COLUMBIA, Ill. — Adam Stumpf doesn’t take the grain he harvests to an elevator. He brings it to his distillery.
The Monroe County, Illinois, native is finding success with a very unusual enterprise. He grows all of the grains used in making spirits, using a small portion of the family farm.
“We’re one of the few distilleries that grows every kernel of grain that we put in the bottle,” Stumpf said of his distillery, Stumpy’s Spirits.
Growth has exploded since he first opened his doors in July 2015. Weekly capacity has increased from four to 40 barrels. Each barrel — all made from Missouri white oak — holds about 53 gallons. From the beginning, Stumpf insisted on a self-sustaining strategy.
“When you put a commodity inside a commodity, you end up with a commodity,” he said. “With our own grains, we feel like we’re better able to innovate. I am the one who puts my butt in the tractor.”
Many distilleries advertised as locally sourced grow some of their grain, but few produce everything they use, he said.
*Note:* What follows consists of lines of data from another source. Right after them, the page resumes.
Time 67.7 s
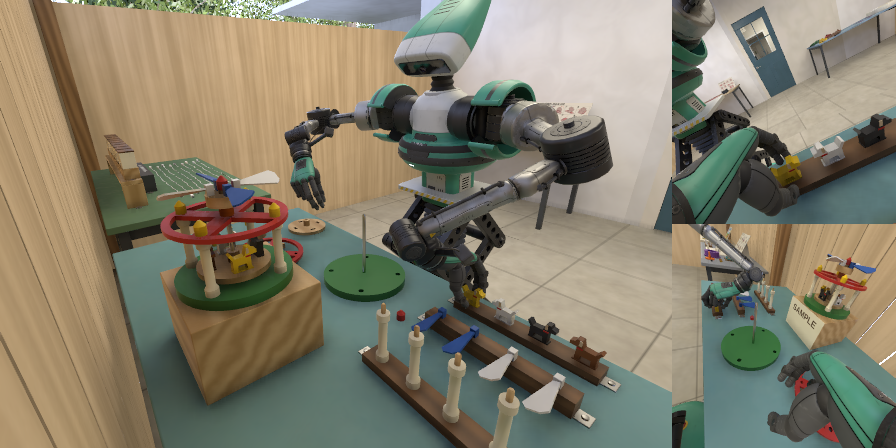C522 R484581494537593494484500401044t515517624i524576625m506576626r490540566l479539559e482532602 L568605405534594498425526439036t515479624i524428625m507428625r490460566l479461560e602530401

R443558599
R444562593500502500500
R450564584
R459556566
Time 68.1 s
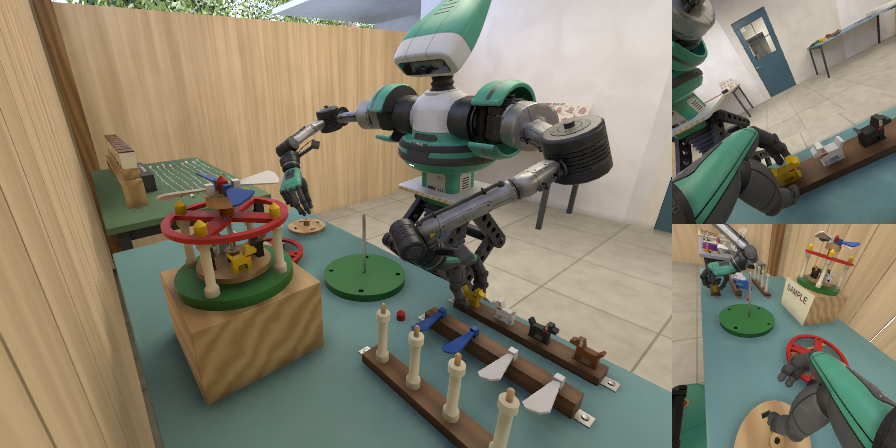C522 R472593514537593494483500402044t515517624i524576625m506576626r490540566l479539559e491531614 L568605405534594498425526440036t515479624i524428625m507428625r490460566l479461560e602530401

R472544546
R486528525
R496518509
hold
Stumpf rents 50 acres of his family’s 4,000-acre farm to grow corn, wheat, barley and rye. The grain is delivered right to the distillery, to an on-site cleaner.
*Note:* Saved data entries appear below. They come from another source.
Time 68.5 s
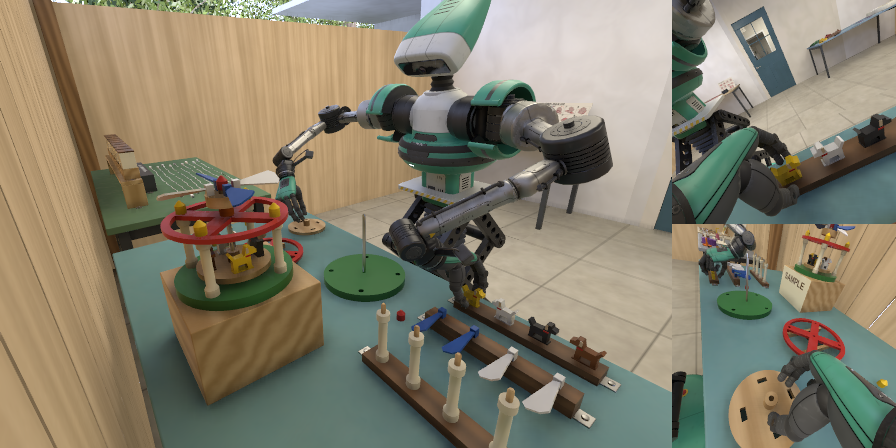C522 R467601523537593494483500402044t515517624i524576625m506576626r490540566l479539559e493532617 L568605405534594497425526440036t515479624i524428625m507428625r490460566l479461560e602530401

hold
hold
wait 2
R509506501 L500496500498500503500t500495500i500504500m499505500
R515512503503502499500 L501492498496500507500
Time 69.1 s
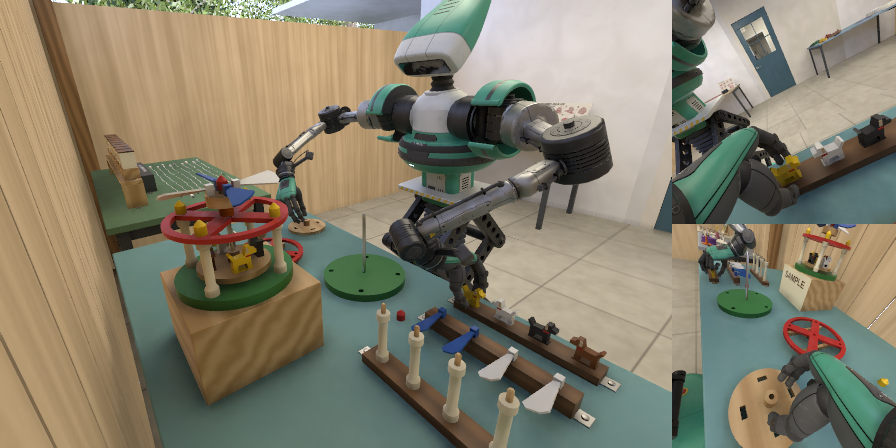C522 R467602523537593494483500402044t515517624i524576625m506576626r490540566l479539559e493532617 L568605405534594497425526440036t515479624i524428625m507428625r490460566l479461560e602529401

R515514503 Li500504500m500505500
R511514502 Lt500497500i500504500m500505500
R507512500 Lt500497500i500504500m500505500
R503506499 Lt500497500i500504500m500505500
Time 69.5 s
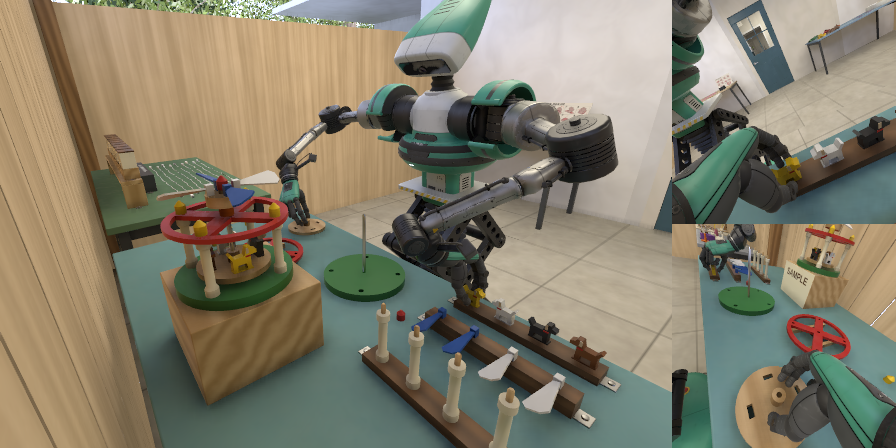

Whiskey, bourbon, vodka and gin are produced here, some of it flavored, such as the popular Pecan Pie Whiskey.
Stumpf grew up on the family farm, studied engineering in college and worked for a few years for Anheuser-Busch in St. Louis, a short trip across the Mississippi River from the eight-generation farm. He learned a lot about alcohol production there, but also credits the family farm as a learning laboratory.
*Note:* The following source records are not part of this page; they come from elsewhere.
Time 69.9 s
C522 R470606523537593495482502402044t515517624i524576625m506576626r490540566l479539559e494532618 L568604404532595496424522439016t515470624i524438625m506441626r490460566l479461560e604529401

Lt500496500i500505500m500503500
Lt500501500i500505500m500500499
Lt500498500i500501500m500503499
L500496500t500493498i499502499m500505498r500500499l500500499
“A lot of it was at home; I’m self-taught,” he said. “Among many generations of consumers, I’m the first generation of producers. I started out home-brewing beer. Working at Anheuser-Busch gave me a sound foundation of beer. There are a lot of parallels up to the point of distillation.”
There has also been a learning curve growing the grain that goes into his spirits. He grows yellow dent corn, but also a few heirloom varieties, such as Bloody Butcher and Jimmy Red.
“We spent five years finding grains that do well in the field and the distillery,” Stumpf said. “Barley and rye have been a bit of a challenge, because they’re not commonly grown in this area other than for feed. We’re very selective. We were really short on barley and rye the first year. We didn’t realize the challenge of buying seed.”
It took a few years to build up the seed bank for the heirloom corn varieties he grows.
He sends his barley off to Indiana or Michigan to have it malted. It would be less expensive to buy malted grain, but Stumpf is adamant about supplying his own. He will soon be doing his own malting on site, which he believes will make his the only distillery in the nation that grows all its own grain and malts its barley.
Stumpf credits his farming background for coming up with innovative ideas, such as repurposing a used olive oil bottling line to fill bottles of spirits.
“That’s the biggest thing I learned on the farm — how to adapt,” he said.
Most of Stumpy’s spirits are sold through distributors. They can be found as far north as the Wisconsin border and as far west as Kansas City. Spirits are also sold on location, as the distillery has become an agritourism destination.